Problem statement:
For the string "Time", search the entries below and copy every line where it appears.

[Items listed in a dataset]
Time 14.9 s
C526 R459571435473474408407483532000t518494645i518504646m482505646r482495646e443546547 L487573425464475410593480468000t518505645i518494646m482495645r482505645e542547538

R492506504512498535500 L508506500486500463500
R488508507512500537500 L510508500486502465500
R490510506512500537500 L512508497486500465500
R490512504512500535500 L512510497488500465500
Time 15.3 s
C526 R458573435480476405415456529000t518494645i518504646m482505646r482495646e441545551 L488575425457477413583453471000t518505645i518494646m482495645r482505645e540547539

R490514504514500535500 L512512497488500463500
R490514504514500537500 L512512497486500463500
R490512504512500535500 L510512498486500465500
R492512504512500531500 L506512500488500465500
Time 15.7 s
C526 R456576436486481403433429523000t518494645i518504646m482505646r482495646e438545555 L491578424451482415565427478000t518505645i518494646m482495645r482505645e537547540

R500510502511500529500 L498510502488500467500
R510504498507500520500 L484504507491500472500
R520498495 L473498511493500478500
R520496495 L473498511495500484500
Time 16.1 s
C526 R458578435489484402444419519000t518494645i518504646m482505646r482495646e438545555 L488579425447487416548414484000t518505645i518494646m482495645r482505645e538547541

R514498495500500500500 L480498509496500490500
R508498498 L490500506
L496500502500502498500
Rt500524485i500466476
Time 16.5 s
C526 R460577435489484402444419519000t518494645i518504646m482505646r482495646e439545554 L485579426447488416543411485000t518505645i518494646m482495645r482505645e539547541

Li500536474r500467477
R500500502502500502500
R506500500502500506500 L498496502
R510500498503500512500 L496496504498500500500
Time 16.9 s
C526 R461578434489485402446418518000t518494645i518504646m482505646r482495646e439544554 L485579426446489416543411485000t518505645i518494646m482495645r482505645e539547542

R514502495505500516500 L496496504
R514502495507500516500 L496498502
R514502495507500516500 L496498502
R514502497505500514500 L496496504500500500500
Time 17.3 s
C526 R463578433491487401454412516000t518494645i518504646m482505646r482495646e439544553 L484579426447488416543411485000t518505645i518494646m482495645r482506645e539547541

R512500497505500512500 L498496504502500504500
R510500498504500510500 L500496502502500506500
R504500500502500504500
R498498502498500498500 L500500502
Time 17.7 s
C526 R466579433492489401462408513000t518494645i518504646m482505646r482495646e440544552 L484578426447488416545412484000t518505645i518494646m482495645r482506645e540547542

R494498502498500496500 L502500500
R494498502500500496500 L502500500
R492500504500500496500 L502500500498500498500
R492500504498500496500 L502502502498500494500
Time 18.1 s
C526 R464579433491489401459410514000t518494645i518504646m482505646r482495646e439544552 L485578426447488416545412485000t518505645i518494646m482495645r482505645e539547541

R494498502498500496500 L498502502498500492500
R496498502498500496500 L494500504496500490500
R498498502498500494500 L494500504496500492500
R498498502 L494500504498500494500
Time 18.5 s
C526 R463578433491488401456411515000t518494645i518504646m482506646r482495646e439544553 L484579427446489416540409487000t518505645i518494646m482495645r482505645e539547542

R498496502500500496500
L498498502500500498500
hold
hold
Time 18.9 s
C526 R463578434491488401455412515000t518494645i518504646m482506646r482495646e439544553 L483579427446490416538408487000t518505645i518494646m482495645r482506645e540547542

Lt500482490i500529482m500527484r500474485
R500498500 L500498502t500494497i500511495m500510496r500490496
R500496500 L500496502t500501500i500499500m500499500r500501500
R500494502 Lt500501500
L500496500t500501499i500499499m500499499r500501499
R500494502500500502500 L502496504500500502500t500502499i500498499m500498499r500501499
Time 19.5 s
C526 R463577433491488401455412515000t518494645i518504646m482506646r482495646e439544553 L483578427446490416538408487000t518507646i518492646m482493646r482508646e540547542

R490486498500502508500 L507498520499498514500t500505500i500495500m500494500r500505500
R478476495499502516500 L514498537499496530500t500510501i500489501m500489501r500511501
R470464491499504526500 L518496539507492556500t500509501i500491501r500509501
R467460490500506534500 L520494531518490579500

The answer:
Time 14.9 s
Time 15.3 s
Time 15.7 s
Time 16.1 s
Time 16.5 s
Time 16.9 s
Time 17.3 s
Time 17.7 s
Time 18.1 s
Time 18.5 s
Time 18.9 s
Time 19.5 s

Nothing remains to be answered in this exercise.